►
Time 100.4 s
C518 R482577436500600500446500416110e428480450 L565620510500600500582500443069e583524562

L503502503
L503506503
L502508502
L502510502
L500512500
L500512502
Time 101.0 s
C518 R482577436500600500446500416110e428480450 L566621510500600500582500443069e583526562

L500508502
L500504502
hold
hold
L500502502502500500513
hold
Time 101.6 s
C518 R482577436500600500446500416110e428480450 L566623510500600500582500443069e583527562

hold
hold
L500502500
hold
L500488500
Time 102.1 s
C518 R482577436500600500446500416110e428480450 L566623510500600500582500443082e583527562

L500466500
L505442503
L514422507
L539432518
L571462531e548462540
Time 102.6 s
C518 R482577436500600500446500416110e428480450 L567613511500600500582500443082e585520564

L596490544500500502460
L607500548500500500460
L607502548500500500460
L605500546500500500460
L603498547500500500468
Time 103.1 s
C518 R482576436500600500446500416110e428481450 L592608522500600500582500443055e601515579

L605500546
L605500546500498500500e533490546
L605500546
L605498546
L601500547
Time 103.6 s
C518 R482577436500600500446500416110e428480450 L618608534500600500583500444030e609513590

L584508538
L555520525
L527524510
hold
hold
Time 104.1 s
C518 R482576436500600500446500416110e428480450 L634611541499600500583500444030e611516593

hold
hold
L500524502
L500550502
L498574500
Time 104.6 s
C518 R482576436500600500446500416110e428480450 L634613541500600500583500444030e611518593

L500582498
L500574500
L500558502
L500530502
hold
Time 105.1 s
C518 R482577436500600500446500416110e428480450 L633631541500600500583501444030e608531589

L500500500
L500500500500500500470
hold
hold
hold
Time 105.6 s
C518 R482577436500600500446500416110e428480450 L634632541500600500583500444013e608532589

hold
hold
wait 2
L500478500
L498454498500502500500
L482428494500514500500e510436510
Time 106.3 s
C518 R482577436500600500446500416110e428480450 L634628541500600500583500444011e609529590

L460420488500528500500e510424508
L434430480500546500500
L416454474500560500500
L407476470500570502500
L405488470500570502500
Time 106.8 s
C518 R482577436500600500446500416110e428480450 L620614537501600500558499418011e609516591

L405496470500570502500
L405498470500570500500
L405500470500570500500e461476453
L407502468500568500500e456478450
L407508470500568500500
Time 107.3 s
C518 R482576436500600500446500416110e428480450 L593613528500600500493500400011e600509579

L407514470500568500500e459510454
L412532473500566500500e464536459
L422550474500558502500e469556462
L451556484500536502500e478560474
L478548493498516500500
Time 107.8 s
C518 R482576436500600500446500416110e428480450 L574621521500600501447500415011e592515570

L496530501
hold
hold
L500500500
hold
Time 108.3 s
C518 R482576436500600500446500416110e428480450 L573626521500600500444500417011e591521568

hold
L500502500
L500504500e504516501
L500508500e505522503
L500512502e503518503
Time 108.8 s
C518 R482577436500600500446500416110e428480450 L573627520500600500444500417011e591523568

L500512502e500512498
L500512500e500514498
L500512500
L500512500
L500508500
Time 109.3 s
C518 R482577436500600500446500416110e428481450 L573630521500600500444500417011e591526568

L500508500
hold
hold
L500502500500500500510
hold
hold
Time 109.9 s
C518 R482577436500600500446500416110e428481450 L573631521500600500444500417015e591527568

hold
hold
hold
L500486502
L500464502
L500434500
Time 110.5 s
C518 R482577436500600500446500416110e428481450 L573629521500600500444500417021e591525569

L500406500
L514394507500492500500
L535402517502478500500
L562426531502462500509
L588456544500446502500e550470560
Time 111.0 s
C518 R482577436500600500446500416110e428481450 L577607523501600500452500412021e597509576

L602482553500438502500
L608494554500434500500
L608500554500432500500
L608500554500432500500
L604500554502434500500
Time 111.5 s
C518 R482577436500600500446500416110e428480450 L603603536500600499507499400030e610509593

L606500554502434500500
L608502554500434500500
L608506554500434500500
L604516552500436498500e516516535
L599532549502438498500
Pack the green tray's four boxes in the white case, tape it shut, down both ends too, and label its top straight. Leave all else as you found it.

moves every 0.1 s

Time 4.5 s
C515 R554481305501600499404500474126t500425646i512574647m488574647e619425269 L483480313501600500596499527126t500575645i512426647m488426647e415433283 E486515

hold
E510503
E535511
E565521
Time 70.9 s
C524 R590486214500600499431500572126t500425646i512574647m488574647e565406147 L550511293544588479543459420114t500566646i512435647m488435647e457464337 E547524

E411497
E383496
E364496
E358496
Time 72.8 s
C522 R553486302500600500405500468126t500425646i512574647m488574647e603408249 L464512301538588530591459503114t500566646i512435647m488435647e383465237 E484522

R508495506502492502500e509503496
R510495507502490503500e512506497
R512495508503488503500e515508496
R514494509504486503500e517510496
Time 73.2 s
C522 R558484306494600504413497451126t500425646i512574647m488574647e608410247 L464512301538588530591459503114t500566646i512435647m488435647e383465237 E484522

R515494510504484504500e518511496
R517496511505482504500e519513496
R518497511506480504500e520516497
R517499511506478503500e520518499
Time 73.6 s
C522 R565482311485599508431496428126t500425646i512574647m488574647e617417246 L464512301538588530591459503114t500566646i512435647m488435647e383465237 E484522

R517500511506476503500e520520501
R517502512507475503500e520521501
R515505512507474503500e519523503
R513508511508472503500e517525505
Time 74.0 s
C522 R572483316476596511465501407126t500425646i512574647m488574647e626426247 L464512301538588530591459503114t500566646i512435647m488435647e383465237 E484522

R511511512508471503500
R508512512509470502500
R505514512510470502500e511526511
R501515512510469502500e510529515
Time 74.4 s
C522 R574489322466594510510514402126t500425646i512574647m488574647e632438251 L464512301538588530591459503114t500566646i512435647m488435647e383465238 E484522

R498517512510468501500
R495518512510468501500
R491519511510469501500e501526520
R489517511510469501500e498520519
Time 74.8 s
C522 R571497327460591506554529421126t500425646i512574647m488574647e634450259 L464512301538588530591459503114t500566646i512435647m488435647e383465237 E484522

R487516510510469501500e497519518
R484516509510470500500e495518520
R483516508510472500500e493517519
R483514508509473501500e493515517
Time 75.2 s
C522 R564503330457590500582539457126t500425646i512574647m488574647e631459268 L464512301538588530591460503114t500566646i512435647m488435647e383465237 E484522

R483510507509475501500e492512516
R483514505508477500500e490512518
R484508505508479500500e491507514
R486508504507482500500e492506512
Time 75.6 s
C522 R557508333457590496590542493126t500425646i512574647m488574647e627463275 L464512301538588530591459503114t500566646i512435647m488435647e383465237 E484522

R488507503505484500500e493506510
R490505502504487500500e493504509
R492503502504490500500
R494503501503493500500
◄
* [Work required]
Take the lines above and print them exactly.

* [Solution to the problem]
Time 100.4 s
C518 R482577436500600500446500416110e428480450 L565620510500600500582500443069e583524562

L503502503
L503506503
L502508502
L502510502
L500512500
L500512502
Time 101.0 s
C518 R482577436500600500446500416110e428480450 L566621510500600500582500443069e583526562

L500508502
L500504502
hold
hold
L500502502502500500513
hold
Time 101.6 s
C518 R482577436500600500446500416110e428480450 L566623510500600500582500443069e583527562

hold
hold
L500502500
hold
L500488500
Time 102.1 s
C518 R482577436500600500446500416110e428480450 L566623510500600500582500443082e583527562

L500466500
L505442503
L514422507
L539432518
L571462531e548462540
Time 102.6 s
C518 R482577436500600500446500416110e428480450 L567613511500600500582500443082e585520564

L596490544500500502460
L607500548500500500460
L607502548500500500460
L605500546500500500460
L603498547500500500468
Time 103.1 s
C518 R482576436500600500446500416110e428481450 L592608522500600500582500443055e601515579

L605500546
L605500546500498500500e533490546
L605500546
L605498546
L601500547
Time 103.6 s
C518 R482577436500600500446500416110e428480450 L618608534500600500583500444030e609513590

L584508538
L555520525
L527524510
hold
hold
Time 104.1 s
C518 R482576436500600500446500416110e428480450 L634611541499600500583500444030e611516593

hold
hold
L500524502
L500550502
L498574500
Time 104.6 s
C518 R482576436500600500446500416110e428480450 L634613541500600500583500444030e611518593

L500582498
L500574500
L500558502
L500530502
hold
Time 105.1 s
C518 R482577436500600500446500416110e428480450 L633631541500600500583501444030e608531589

L500500500
L500500500500500500470
hold
hold
hold
Time 105.6 s
C518 R482577436500600500446500416110e428480450 L634632541500600500583500444013e608532589

hold
hold
wait 2
L500478500
L498454498500502500500
L482428494500514500500e510436510
Time 106.3 s
C518 R482577436500600500446500416110e428480450 L634628541500600500583500444011e609529590

L460420488500528500500e510424508
L434430480500546500500
L416454474500560500500
L407476470500570502500
L405488470500570502500
Time 106.8 s
C518 R482577436500600500446500416110e428480450 L620614537501600500558499418011e609516591

L405496470500570502500
L405498470500570500500
L405500470500570500500e461476453
L407502468500568500500e456478450
L407508470500568500500
Time 107.3 s
C518 R482576436500600500446500416110e428480450 L593613528500600500493500400011e600509579

L407514470500568500500e459510454
L412532473500566500500e464536459
L422550474500558502500e469556462
L451556484500536502500e478560474
L478548493498516500500
Time 107.8 s
C518 R482576436500600500446500416110e428480450 L574621521500600501447500415011e592515570

L496530501
hold
hold
L500500500
hold
Time 108.3 s
C518 R482576436500600500446500416110e428480450 L573626521500600500444500417011e591521568

hold
L500502500
L500504500e504516501
L500508500e505522503
L500512502e503518503
Time 108.8 s
C518 R482577436500600500446500416110e428480450 L573627520500600500444500417011e591523568

L500512502e500512498
L500512500e500514498
L500512500
L500512500
L500508500
Time 109.3 s
C518 R482577436500600500446500416110e428481450 L573630521500600500444500417011e591526568

L500508500
hold
hold
L500502500500500500510
hold
hold
Time 109.9 s
C518 R482577436500600500446500416110e428481450 L573631521500600500444500417015e591527568

hold
hold
hold
L500486502
L500464502
L500434500
Time 110.5 s
C518 R482577436500600500446500416110e428481450 L573629521500600500444500417021e591525569

L500406500
L514394507500492500500
L535402517502478500500
L562426531502462500509
L588456544500446502500e550470560
Time 111.0 s
C518 R482577436500600500446500416110e428481450 L577607523501600500452500412021e597509576

L602482553500438502500
L608494554500434500500
L608500554500432500500
L608500554500432500500
L604500554502434500500
Time 111.5 s
C518 R482577436500600500446500416110e428480450 L603603536500600499507499400030e610509593

L606500554502434500500
L608502554500434500500
L608506554500434500500
L604516552500436498500e516516535
L599532549502438498500
Pack the green tray's four boxes in the white case, tape it shut, down both ends too, and label its top straight. Leave all else as you found it.

moves every 0.1 s

Time 4.5 s
C515 R554481305501600499404500474126t500425646i512574647m488574647e619425269 L483480313501600500596499527126t500575645i512426647m488426647e415433283 E486515

hold
E510503
E535511
E565521
Time 70.9 s
C524 R590486214500600499431500572126t500425646i512574647m488574647e565406147 L550511293544588479543459420114t500566646i512435647m488435647e457464337 E547524

E411497
E383496
E364496
E358496
Time 72.8 s
C522 R553486302500600500405500468126t500425646i512574647m488574647e603408249 L464512301538588530591459503114t500566646i512435647m488435647e383465237 E484522

R508495506502492502500e509503496
R510495507502490503500e512506497
R512495508503488503500e515508496
R514494509504486503500e517510496
Time 73.2 s
C522 R558484306494600504413497451126t500425646i512574647m488574647e608410247 L464512301538588530591459503114t500566646i512435647m488435647e383465237 E484522

R515494510504484504500e518511496
R517496511505482504500e519513496
R518497511506480504500e520516497
R517499511506478503500e520518499
Time 73.6 s
C522 R565482311485599508431496428126t500425646i512574647m488574647e617417246 L464512301538588530591459503114t500566646i512435647m488435647e383465237 E484522

R517500511506476503500e520520501
R517502512507475503500e520521501
R515505512507474503500e519523503
R513508511508472503500e517525505
Time 74.0 s
C522 R572483316476596511465501407126t500425646i512574647m488574647e626426247 L464512301538588530591459503114t500566646i512435647m488435647e383465237 E484522

R511511512508471503500
R508512512509470502500
R505514512510470502500e511526511
R501515512510469502500e510529515
Time 74.4 s
C522 R574489322466594510510514402126t500425646i512574647m488574647e632438251 L464512301538588530591459503114t500566646i512435647m488435647e383465238 E484522

R498517512510468501500
R495518512510468501500
R491519511510469501500e501526520
R489517511510469501500e498520519
Time 74.8 s
C522 R571497327460591506554529421126t500425646i512574647m488574647e634450259 L464512301538588530591459503114t500566646i512435647m488435647e383465237 E484522

R487516510510469501500e497519518
R484516509510470500500e495518520
R483516508510472500500e493517519
R483514508509473501500e493515517
Time 75.2 s
C522 R564503330457590500582539457126t500425646i512574647m488574647e631459268 L464512301538588530591460503114t500566646i512435647m488435647e383465237 E484522

R483510507509475501500e492512516
R483514505508477500500e490512518
R484508505508479500500e491507514
R486508504507482500500e492506512
Time 75.6 s
C522 R557508333457590496590542493126t500425646i512574647m488574647e627463275 L464512301538588530591459503114t500566646i512435647m488435647e383465237 E484522

R488507503505484500500e493506510
R490505502504487500500e493504509
R492503502504490500500
R494503501503493500500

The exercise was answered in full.